Uma ordem foi enviada ao grupo de sinalização no campo de batalha notificando os oficiais da ordem, e instruindo-os a acompanhar o movimento das tropas.

O tenente Kendall, oficial de sinalização interino, estabeleceu uma estação na margem do rio e, durante a noite, relatou de vez em quando ao general McClellan, por meio do tenente Clum, oficial sinalizador interino do navio-bandeira, os nomes dos diferentes corpos e divisões e os tempos que passaram na estrada em sua marcha rio abaixo. Uma mensagem também foi enviada ao amanhecer relatando o estado das tropas e o caráter e conduta da marcha. O general comandando o exército se comunicou com o general Keyes em referência a ele.

Logo depois do amanhecer, o movimento estava tão completo que as últimas tropas e trens estavam passando. O corpo do general Keyes estava em posição de cobrir as estradas nas quais nossas forças estavam se movendo. Estava chovendo fortemente. Uma mensagem foi recebida do General McClellan um pouco mais tarde, por volta das 9 a. m., anunciando sua partida para supervisionar o desembarque de novas tropas em Harrison’s Landing, e o navio da bandeira desceu o rio.

A estação de sinal mantida até então pelo Tenente Kendall estava agora abandonada. Por volta desta hora, os últimos vagões dos trens estavam entrando na clareira de Haxall. A retaguarda do exército estava atravessando a ponte sobre Turkey Creek, já inchada pelas torrentes de chuva que caíram. As madeiras da ponte foram parcialmente cortadas e as árvores nas laterais da estrada foram enfraquecidas, para obstruí-la assim que a retaguarda passasse. Os trens, embora retardados por riachos e lama, moviam-se em boa ordem na estrada, e o general Keyes, cujo corpo de exército cobria a retaguarda, tinha plena confiança de que o movimento seria concluído com sucesso.

Neste movimento de Haxall’s para Harrison’s Landing, as estradas estavam outrora tão sobrecarregadas que os trens não tinham permissão para se mover nelas. Pensou-se que alguns dos vagões seriam perdidos. Nessas circunstâncias, os instrumentos retirados do trem do telégrafo de campo foram enviados a cavalo. As bobinas de arame seguiriam conforme a ocasião se oferecesse. Destes, um alcançou Harrison’s Landing em segurança. O outro, quebrado na estrada, foi destruído pelo oficial responsável.
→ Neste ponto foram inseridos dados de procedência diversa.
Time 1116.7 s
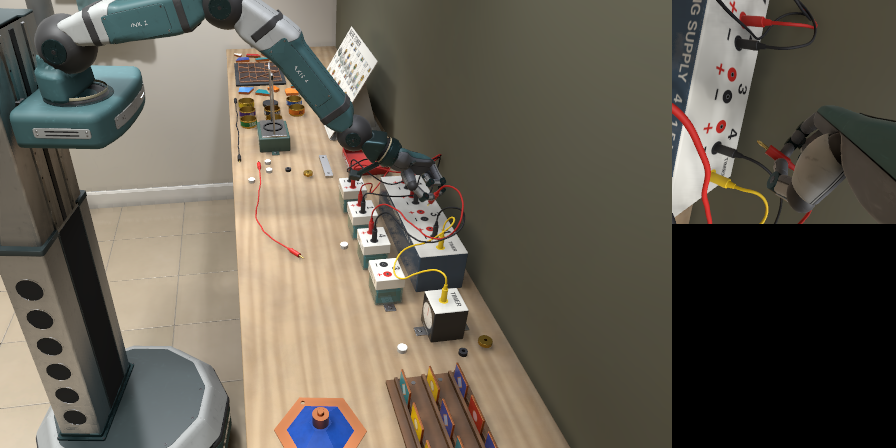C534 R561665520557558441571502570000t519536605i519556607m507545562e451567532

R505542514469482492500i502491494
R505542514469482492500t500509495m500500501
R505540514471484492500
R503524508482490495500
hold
O último destacamento de dois oficiais de sinalização e seus homens, que haviam sido retidos para permitir que a retaguarda fosse coberta pelos canhões navais, se necessário, voltou a reunir o quartel-general, estabelecido em Harrison’s Landing, 6 milhas abaixo de Haxall. Um relatório do estado da marcha foi feito ao comandante geral.
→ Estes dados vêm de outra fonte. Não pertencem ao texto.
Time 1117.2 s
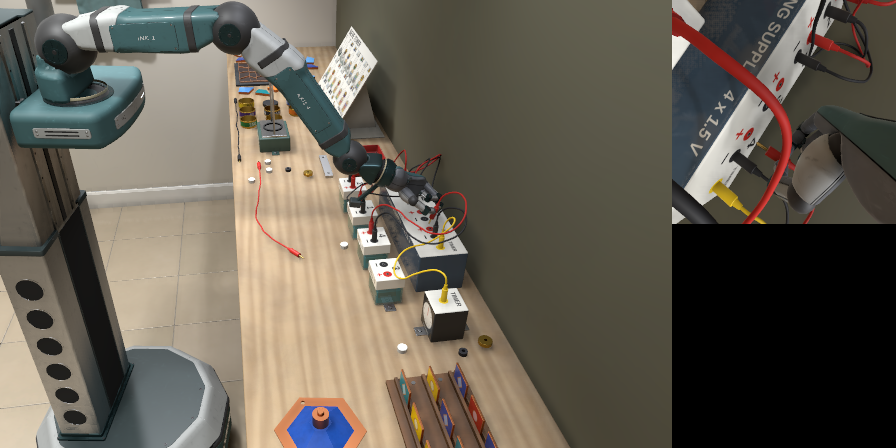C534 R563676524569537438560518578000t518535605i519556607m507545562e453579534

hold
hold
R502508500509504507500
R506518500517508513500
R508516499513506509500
A estrada de Haxall’s para Harrison’s Landing está em muitos pontos, senão ao longo de todo o seu curso, ao alcance de um tiro de canhão do rio. Foi recomendado que, caso o inimigo tentasse seguir nossos trens em vigor, dois oficiais sinalizadores fossem colocados em uma canhoneira a ser enviada rio acima para atacá-los. Destes oficiais, um, pousando e [261] assumindo uma posição de onde o inimigo pudesse ser visto, poderia direcionar sobre eles os canhões da embarcação, embora as tropas contra as quais o fogo fosse dirigido pudessem ser invisíveis aos artilheiros. O navio-bandeira da frota agora deixa Harrison's Landing. A comunicação foi aberta entre aquele navio e o quartel-general. Oficiais foram posicionados para torná-lo permanente. O telhado da mansão Harrison oferecia a posição mais elevada para estabelecer uma estação de observação. Um destacamento de homens foi colocado ali em uma encenação temporária e para limpar as copas das árvores que interferiam com a visão.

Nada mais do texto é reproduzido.